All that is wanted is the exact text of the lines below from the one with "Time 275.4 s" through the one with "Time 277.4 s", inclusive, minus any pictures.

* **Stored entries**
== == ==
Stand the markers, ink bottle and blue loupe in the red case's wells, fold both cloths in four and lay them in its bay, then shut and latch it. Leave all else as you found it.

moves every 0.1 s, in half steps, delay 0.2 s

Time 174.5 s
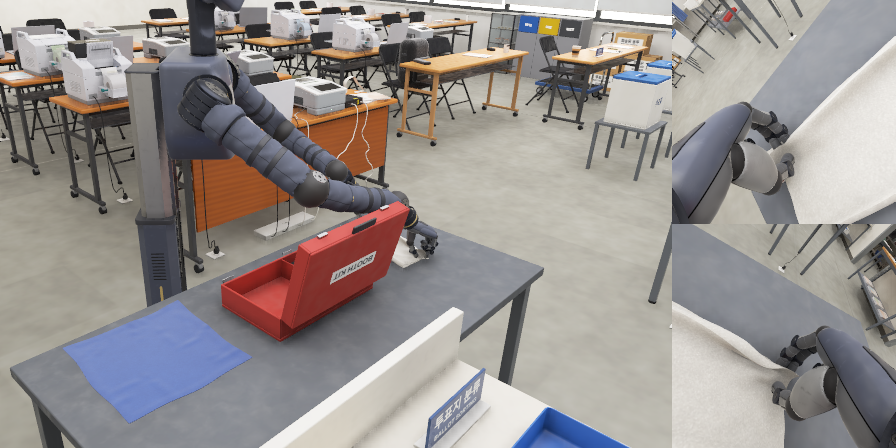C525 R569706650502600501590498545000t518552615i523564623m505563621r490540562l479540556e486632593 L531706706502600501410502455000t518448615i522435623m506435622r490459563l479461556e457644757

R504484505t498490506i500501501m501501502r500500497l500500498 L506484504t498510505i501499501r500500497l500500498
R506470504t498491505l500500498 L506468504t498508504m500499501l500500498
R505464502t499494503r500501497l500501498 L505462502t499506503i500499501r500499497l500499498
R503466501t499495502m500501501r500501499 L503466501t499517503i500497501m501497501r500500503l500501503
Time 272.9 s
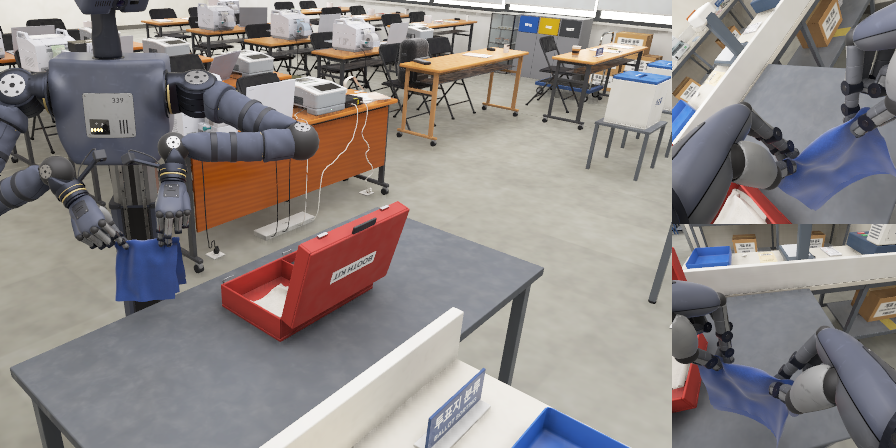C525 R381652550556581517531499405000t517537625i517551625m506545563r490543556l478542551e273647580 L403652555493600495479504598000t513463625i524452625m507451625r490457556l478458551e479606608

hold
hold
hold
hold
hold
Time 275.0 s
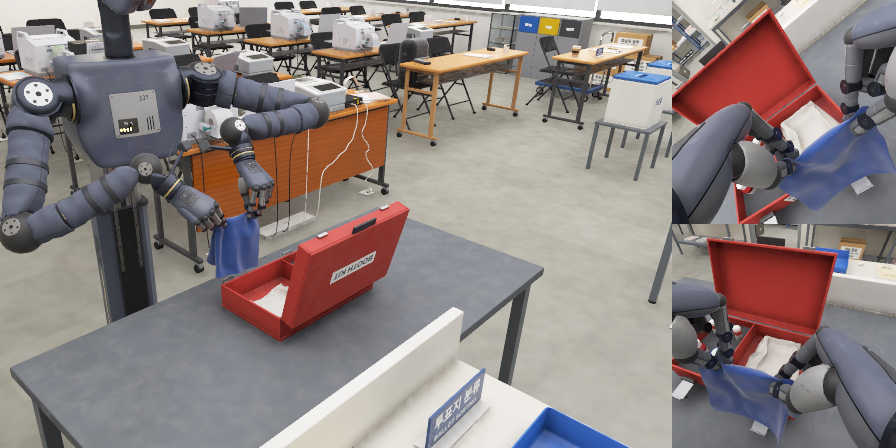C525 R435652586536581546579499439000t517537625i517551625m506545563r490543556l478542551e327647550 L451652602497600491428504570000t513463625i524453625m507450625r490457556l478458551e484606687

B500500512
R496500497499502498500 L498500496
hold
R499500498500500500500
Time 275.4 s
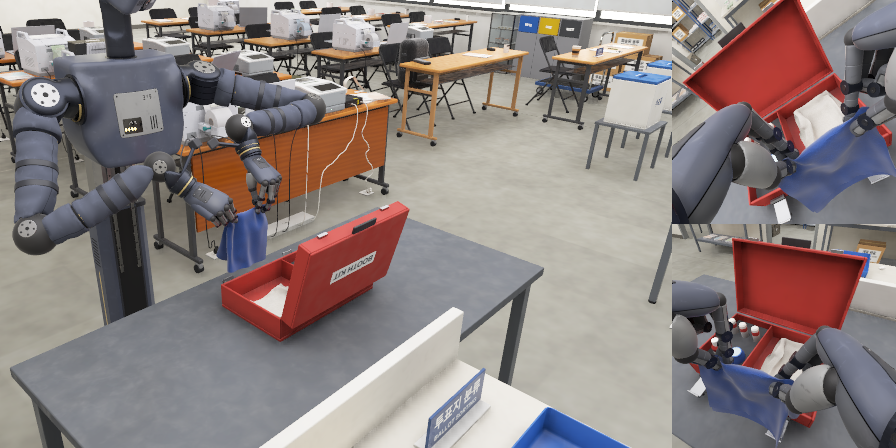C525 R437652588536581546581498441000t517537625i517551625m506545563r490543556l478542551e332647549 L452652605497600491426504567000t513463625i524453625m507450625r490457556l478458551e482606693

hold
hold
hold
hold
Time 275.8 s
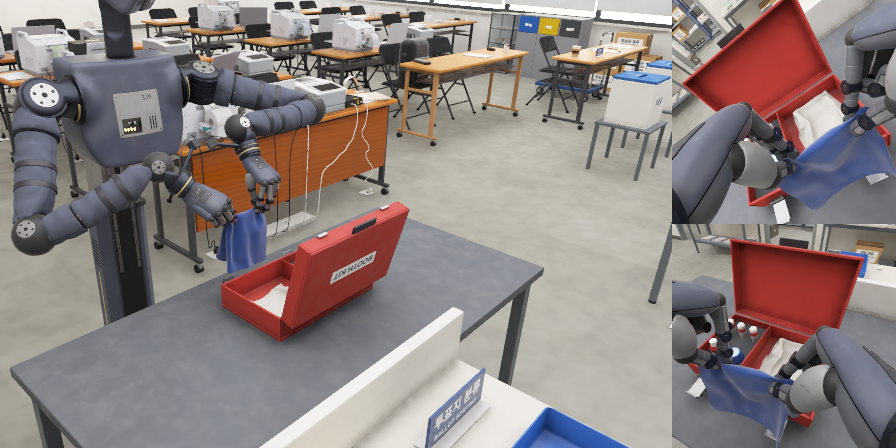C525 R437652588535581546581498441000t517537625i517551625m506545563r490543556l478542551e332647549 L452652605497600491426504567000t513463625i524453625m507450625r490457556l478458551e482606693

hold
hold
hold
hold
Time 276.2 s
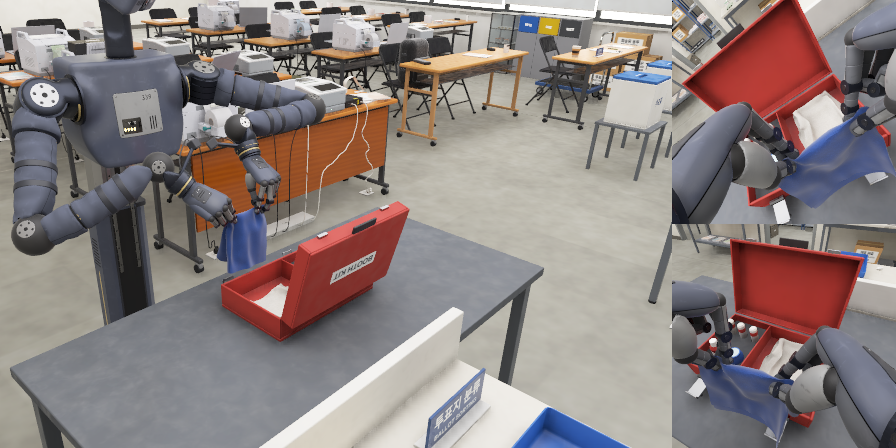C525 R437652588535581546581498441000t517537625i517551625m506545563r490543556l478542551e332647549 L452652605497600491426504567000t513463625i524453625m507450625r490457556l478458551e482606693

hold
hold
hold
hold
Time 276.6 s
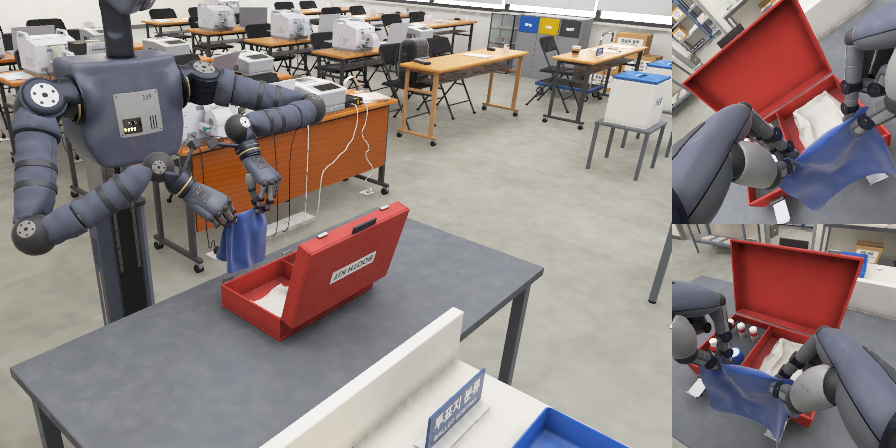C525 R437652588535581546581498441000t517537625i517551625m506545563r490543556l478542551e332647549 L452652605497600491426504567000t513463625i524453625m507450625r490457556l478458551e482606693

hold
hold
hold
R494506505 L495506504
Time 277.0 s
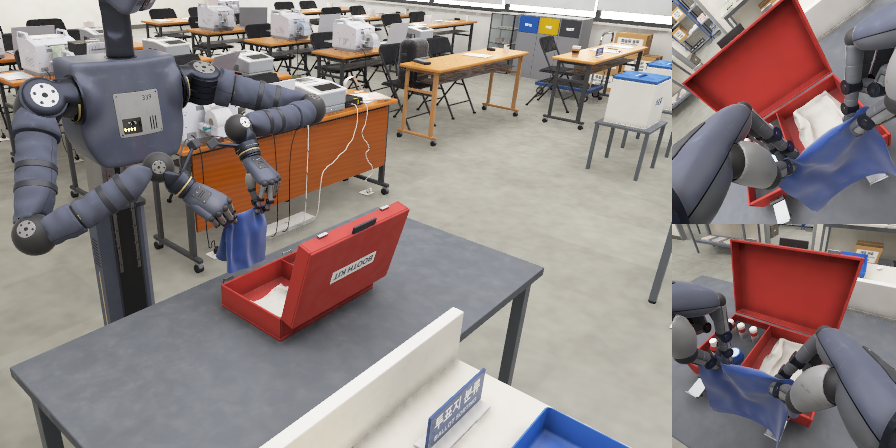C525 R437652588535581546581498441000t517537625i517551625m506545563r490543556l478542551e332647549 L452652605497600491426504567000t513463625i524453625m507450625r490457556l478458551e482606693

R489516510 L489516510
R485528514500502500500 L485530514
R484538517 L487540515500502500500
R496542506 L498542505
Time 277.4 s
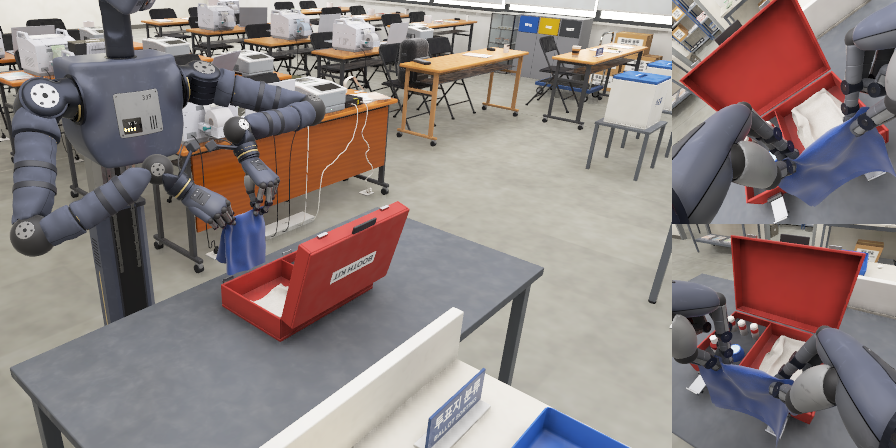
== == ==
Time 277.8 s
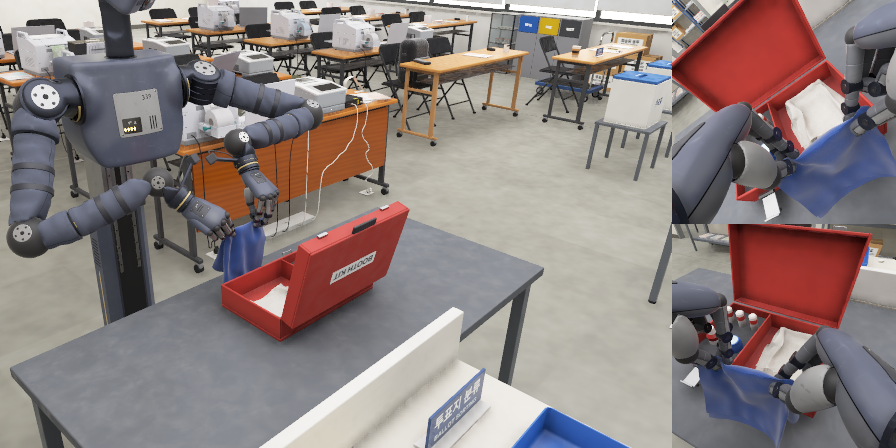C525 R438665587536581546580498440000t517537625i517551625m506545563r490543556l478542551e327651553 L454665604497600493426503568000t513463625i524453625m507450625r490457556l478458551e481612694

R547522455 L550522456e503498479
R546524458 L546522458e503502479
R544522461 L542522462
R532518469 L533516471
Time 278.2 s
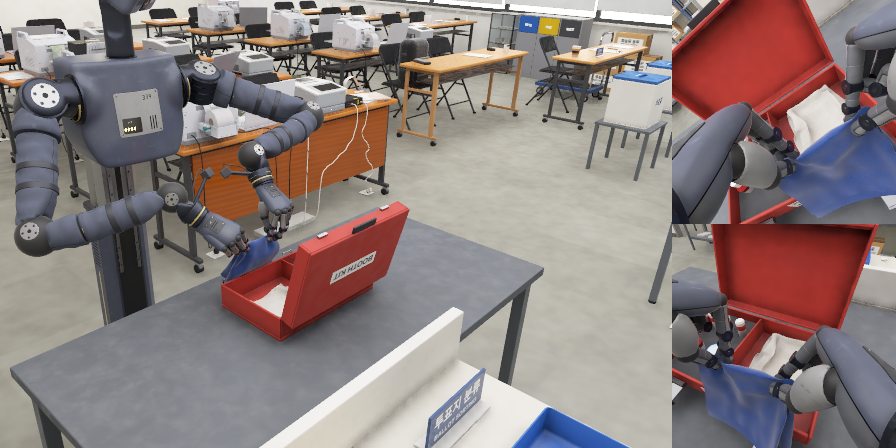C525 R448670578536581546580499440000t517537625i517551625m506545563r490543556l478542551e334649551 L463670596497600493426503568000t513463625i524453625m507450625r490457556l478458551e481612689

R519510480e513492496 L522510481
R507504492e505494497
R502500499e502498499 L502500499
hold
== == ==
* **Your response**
Time 275.4 s
C525 R437652588536581546581498441000t517537625i517551625m506545563r490543556l478542551e332647549 L452652605497600491426504567000t513463625i524453625m507450625r490457556l478458551e482606693

hold
hold
hold
hold
Time 275.8 s
C525 R437652588535581546581498441000t517537625i517551625m506545563r490543556l478542551e332647549 L452652605497600491426504567000t513463625i524453625m507450625r490457556l478458551e482606693

hold
hold
hold
hold
Time 276.2 s
C525 R437652588535581546581498441000t517537625i517551625m506545563r490543556l478542551e332647549 L452652605497600491426504567000t513463625i524453625m507450625r490457556l478458551e482606693

hold
hold
hold
hold
Time 276.6 s
C525 R437652588535581546581498441000t517537625i517551625m506545563r490543556l478542551e332647549 L452652605497600491426504567000t513463625i524453625m507450625r490457556l478458551e482606693

hold
hold
hold
R494506505 L495506504
Time 277.0 s
C525 R437652588535581546581498441000t517537625i517551625m506545563r490543556l478542551e332647549 L452652605497600491426504567000t513463625i524453625m507450625r490457556l478458551e482606693

R489516510 L489516510
R485528514500502500500 L485530514
R484538517 L487540515500502500500
R496542506 L498542505
Time 277.4 s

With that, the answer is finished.